Reducing CVD risk factors in the young may possibly reverse the atherogenic process. Prior intervention studies indeed observed that interventions, such as a diet, smoking cessation or antihypertensive medication use, did not only reduce lipid levels, weight and blood pressure, but also induced a decline in levels of the related CAMs [
18,
21,
26,
27]. Unfortunately, to date, the involvement of circulating endothelial CAMs in atherosclerosis pertains to be complex, multifaceted and not yet fully understood. CVD risk factors, atherogenic stimuli, inflammatory mediators and the endothelium all appear to be tangled in a vicious circle that induces harmful arterial wall alterations. This study indicates that P-selectin, E-selectin and smoking play a central role already in the early stages of this vicious circle. Nevertheless, the ambiguous results across studies seem to advocate that, in addition to developing a standardized methodology for these type of studies, further unravelling of the mechanisms, biology and determinants of circulating endothelial CAMs is merited before hard conclusions can be drawn. Therefore, we believe that our results warrant further exploration in larger cohorts.

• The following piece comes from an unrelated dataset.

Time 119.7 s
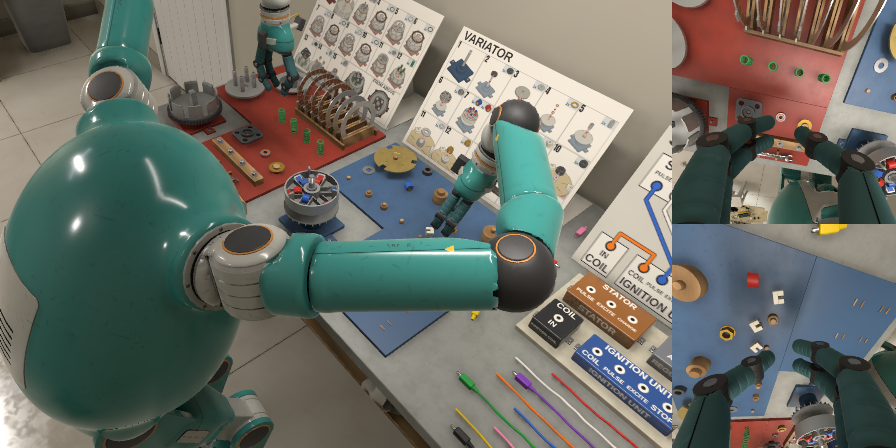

Strengths of this study are our random selection of young adults from the general population, the use of promising, highly innovative imaging based indicators of arterial wall alterations and the measurement of multiple endothelial biomarkers. Moreover, in young individuals, confounding effects of lifestyle on the levels of the endothelial biomarkers are limited as compared to middle-aged to older individuals. However, limitations of this study also merit attention. Although this is one of the largest studies comparing biomarkers with CMR-derived indices of arterial wall alterations, our limited sample size forced us to interpret our results with care. Chance as well as residual confounding may have played a role, yet the latter can never be excluded in cohort studies like this. Also, due to the limited spatial resolution of MRI, arterial wall alterations that may have been present but are yet too subtle to be detected with CMR (i.e. intimal thickening) may have remained undetected. Technical improvements such as calibration of imaging protocols, standardization and automation of quantification methods as well as a refinement in spatial resolution are warranted. Moreover, although recruitment was random, sampling bias may have influenced our results; health-conscious individuals may have been more eager to participate, which may have induced an underestimation of our results. In addition, our study population comprised Caucasian, young adults with a relatively large percentage of current/former smokers. As such, the features of our study population restrict the generalizability of our results to populations that are similar to our study population. Also, the cross-sectional nature of our study prevented us from making inferences on causality of the studied relations. Moreover, we assessed only 4 endothelial biomarkers, yet other unknown molecules and pathways are undeniably involved in the multi-step mechanism.